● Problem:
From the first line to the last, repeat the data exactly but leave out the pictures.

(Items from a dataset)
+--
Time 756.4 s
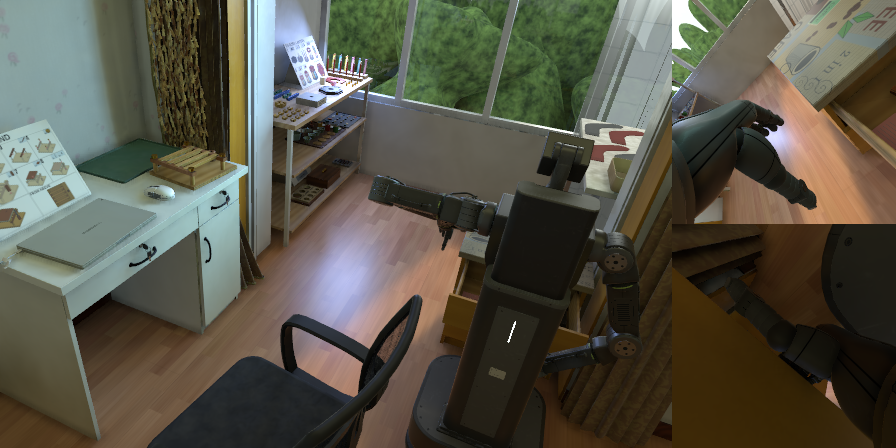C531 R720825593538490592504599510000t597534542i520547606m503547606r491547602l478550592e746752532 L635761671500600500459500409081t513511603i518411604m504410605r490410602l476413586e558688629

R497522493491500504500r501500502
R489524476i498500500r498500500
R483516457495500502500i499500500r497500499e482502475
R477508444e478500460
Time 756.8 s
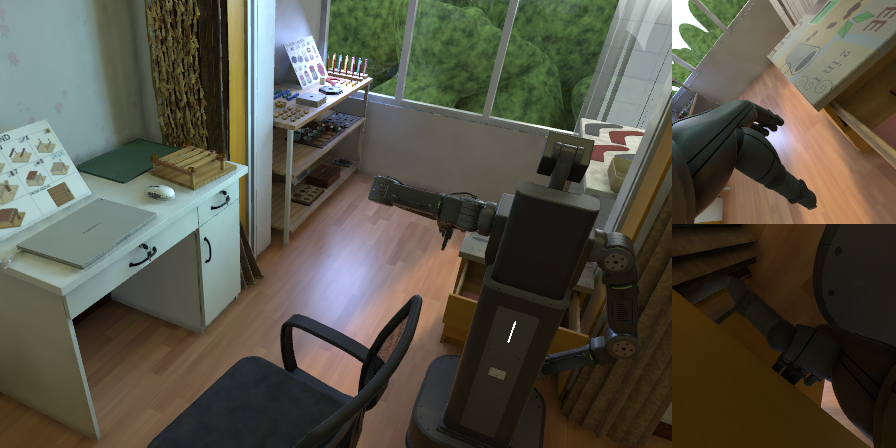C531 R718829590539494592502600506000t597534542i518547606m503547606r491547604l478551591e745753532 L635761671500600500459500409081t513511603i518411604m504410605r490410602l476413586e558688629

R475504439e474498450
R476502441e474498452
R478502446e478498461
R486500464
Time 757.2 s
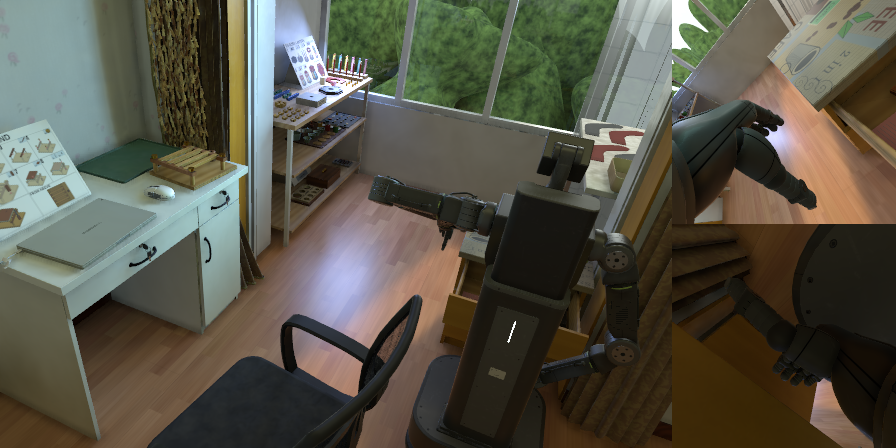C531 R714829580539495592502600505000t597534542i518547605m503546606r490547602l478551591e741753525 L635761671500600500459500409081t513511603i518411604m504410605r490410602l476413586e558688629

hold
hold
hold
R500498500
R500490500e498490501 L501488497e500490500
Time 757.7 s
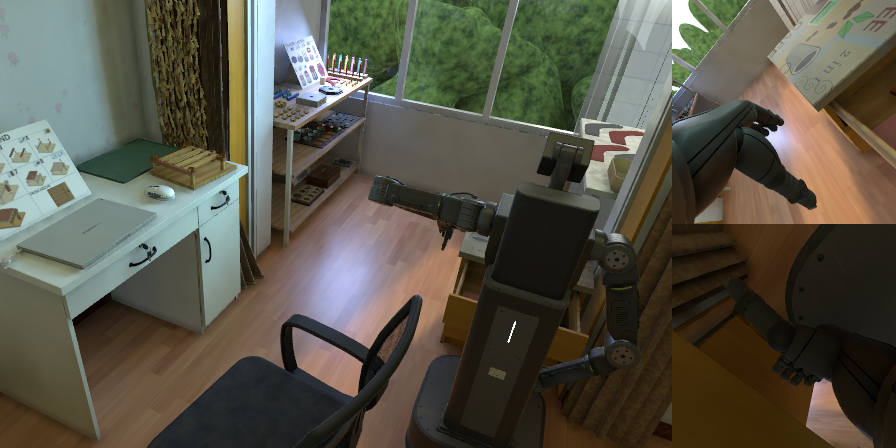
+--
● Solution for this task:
Time 756.4 s
C531 R720825593538490592504599510000t597534542i520547606m503547606r491547602l478550592e746752532 L635761671500600500459500409081t513511603i518411604m504410605r490410602l476413586e558688629

R497522493491500504500r501500502
R489524476i498500500r498500500
R483516457495500502500i499500500r497500499e482502475
R477508444e478500460
Time 756.8 s
C531 R718829590539494592502600506000t597534542i518547606m503547606r491547604l478551591e745753532 L635761671500600500459500409081t513511603i518411604m504410605r490410602l476413586e558688629

R475504439e474498450
R476502441e474498452
R478502446e478498461
R486500464
Time 757.2 s
C531 R714829580539495592502600505000t597534542i518547605m503546606r490547602l478551591e741753525 L635761671500600500459500409081t513511603i518411604m504410605r490410602l476413586e558688629

hold
hold
hold
R500498500
R500490500e498490501 L501488497e500490500
Time 757.7 s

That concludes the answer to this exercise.